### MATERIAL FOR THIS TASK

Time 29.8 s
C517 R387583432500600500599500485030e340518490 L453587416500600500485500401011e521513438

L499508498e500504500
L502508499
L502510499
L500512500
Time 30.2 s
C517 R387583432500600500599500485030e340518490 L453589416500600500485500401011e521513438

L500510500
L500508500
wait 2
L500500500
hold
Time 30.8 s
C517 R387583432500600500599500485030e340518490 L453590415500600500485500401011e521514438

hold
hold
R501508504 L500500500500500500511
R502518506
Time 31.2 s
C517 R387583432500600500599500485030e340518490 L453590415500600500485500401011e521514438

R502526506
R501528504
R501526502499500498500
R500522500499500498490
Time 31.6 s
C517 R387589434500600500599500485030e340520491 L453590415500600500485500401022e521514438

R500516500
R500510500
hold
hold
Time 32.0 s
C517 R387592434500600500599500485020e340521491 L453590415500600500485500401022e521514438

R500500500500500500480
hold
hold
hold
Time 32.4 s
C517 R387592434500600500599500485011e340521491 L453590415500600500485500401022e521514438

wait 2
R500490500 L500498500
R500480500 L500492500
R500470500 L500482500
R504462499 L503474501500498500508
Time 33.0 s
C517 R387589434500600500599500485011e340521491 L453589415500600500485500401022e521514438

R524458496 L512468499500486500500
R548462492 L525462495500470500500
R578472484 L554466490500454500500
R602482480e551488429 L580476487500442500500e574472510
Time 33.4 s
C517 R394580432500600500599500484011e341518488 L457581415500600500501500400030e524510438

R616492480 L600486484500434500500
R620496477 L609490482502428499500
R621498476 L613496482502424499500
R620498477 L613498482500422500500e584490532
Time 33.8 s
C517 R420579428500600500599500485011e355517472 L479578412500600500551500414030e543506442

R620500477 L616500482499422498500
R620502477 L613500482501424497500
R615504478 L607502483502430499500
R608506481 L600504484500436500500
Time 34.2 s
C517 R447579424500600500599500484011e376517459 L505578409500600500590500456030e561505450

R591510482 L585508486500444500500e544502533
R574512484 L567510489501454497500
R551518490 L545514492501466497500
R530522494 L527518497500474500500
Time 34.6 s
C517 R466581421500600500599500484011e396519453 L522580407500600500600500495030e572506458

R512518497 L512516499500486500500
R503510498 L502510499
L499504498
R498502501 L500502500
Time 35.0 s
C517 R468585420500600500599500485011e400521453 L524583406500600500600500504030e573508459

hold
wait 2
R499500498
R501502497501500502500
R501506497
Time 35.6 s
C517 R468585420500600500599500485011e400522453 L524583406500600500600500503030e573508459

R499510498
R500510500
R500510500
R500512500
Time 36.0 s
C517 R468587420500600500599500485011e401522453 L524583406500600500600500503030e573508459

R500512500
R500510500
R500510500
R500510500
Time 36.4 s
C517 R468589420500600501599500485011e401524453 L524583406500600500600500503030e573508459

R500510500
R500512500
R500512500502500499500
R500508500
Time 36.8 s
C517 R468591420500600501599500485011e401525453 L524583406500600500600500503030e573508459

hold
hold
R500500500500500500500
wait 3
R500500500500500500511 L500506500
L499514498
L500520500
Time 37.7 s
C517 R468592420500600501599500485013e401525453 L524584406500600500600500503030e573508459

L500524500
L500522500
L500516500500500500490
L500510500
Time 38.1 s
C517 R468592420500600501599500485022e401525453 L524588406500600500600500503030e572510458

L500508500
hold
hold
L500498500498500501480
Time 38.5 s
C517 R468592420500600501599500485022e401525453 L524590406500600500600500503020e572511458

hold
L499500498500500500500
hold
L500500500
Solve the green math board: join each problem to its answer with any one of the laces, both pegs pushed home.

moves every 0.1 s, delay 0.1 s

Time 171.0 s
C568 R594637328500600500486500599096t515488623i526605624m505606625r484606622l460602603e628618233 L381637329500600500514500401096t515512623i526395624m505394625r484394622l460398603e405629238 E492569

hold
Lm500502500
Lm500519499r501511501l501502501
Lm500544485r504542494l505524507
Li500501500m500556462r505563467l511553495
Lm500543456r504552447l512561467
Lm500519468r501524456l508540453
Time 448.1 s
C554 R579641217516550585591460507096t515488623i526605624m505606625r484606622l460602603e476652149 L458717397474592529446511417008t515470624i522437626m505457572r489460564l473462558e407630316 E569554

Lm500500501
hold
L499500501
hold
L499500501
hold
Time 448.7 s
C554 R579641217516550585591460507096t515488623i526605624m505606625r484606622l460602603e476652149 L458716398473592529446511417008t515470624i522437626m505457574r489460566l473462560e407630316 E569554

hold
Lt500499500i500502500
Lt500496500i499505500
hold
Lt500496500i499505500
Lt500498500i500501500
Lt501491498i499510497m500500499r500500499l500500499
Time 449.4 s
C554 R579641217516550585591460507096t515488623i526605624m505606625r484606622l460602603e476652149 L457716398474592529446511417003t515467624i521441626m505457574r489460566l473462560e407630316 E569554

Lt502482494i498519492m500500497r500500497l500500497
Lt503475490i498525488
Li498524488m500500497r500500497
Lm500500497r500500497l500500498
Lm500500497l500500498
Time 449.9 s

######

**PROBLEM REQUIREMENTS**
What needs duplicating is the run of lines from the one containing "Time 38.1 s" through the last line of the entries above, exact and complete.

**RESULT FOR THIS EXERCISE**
Time 38.1 s
C517 R468592420500600501599500485022e401525453 L524588406500600500600500503030e572510458

L500508500
hold
hold
L500498500498500501480
Time 38.5 s
C517 R468592420500600501599500485022e401525453 L524590406500600500600500503020e572511458

hold
L499500498500500500500
hold
L500500500
Solve the green math board: join each problem to its answer with any one of the laces, both pegs pushed home.

moves every 0.1 s, delay 0.1 s

Time 171.0 s
C568 R594637328500600500486500599096t515488623i526605624m505606625r484606622l460602603e628618233 L381637329500600500514500401096t515512623i526395624m505394625r484394622l460398603e405629238 E492569

hold
Lm500502500
Lm500519499r501511501l501502501
Lm500544485r504542494l505524507
Li500501500m500556462r505563467l511553495
Lm500543456r504552447l512561467
Lm500519468r501524456l508540453
Time 448.1 s
C554 R579641217516550585591460507096t515488623i526605624m505606625r484606622l460602603e476652149 L458717397474592529446511417008t515470624i522437626m505457572r489460564l473462558e407630316 E569554

Lm500500501
hold
L499500501
hold
L499500501
hold
Time 448.7 s
C554 R579641217516550585591460507096t515488623i526605624m505606625r484606622l460602603e476652149 L458716398473592529446511417008t515470624i522437626m505457574r489460566l473462560e407630316 E569554

hold
Lt500499500i500502500
Lt500496500i499505500
hold
Lt500496500i499505500
Lt500498500i500501500
Lt501491498i499510497m500500499r500500499l500500499
Time 449.4 s
C554 R579641217516550585591460507096t515488623i526605624m505606625r484606622l460602603e476652149 L457716398474592529446511417003t515467624i521441626m505457574r489460566l473462560e407630316 E569554

Lt502482494i498519492m500500497r500500497l500500497
Lt503475490i498525488
Li498524488m500500497r500500497
Lm500500497r500500497l500500498
Lm500500497l500500498
Time 449.9 s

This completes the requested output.